In response to underperformance, I have made decisive changes to the Expert Advisors (EAs) managing my DARWINs GBN and BRX. Specifically, I have discontinued the use of previous EAs due to their unsatisfactory performance metrics.
Subsequently, I have deployed new Expert Advisors on these accounts: 4 instances on GBN and 3 on BRX. Each instance is programmed to trade a distinct set of high-growth stocks, targeting companies known for their robust growth potential such as Dick's Sporting Goods (DKS), Microsoft Corporation (MSFT), and Deckers Outdoor Corporation (DECK), among others.
The revised strategy marks a shift towards a more dynamic approach, encompassing both buying and selling activities to capitalize on market movements. To mitigate risk and optimize returns, I have instituted fixed stop-loss and take-profit parameters. Initially, these parameters are set to a 1:1 risk-reward ratio. However, leveraging automated logic based on comprehensive data analysis, these parameters are adjustable to a 1:n ratio. This adjustment is not based on a trailing mechanism but is fixed and fine-tuned according to identified patterns and historical performance insights, enabling the implementation of varied take-profit targets.

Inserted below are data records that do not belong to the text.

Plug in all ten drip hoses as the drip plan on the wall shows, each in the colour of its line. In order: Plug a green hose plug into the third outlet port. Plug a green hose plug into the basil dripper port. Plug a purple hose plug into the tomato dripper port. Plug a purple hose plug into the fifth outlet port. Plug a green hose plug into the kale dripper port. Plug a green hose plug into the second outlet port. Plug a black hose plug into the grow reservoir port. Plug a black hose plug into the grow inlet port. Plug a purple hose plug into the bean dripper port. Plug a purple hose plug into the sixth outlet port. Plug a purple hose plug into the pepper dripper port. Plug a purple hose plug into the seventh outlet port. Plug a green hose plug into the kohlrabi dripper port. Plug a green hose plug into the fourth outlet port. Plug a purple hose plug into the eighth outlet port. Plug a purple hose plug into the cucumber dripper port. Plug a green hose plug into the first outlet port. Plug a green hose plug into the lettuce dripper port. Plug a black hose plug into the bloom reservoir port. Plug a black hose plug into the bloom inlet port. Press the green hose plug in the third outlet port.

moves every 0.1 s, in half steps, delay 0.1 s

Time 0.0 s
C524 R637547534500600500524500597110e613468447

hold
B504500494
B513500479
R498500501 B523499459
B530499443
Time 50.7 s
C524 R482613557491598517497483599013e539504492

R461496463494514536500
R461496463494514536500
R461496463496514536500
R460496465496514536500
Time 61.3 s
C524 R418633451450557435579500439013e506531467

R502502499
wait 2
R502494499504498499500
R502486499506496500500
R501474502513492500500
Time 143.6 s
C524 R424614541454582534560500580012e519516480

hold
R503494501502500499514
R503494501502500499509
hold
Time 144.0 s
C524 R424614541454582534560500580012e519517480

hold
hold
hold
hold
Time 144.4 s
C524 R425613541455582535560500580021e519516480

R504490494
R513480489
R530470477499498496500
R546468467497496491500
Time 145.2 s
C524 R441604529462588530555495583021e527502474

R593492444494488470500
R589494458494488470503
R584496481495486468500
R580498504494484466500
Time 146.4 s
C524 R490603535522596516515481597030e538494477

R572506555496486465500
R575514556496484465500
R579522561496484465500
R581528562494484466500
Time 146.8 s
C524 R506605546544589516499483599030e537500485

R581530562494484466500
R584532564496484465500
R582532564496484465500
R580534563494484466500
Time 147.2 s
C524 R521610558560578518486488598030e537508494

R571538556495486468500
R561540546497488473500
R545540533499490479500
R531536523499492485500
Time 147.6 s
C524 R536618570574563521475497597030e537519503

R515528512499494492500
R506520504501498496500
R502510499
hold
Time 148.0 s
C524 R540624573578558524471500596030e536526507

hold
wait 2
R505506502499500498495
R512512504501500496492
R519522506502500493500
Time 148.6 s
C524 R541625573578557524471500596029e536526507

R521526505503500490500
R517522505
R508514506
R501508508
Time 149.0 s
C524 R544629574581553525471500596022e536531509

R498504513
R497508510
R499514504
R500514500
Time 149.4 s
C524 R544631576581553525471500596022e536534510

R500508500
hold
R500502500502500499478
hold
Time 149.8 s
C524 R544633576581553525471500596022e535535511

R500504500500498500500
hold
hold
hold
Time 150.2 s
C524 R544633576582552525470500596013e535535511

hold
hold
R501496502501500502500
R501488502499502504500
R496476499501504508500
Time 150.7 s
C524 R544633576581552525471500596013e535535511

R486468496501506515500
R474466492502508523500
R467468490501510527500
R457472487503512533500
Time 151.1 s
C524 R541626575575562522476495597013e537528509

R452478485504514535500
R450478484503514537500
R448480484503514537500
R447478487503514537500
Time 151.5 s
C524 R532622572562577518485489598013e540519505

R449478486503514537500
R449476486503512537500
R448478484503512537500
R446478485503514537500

The decision to focus on growth stocks is based on their historical tendency to outperform the market over the long term, which reflects their potential to deliver substantial returns. Leveraging this behavior, the strategy is designed to maximize gains from the upward trajectory of these stocks. Therefore, BUY deals are aimed at capturing profits, while SELL deals are intended to hedge against risks in the event of market reversals.
I employ portfolios comprising several growth stocks because it's impossible to predict when a company might falter and cease growing. This diversification strategy helps mitigate the risk associated with the potential underperformance of any single stock, ensuring a more stable and resilient trading approach.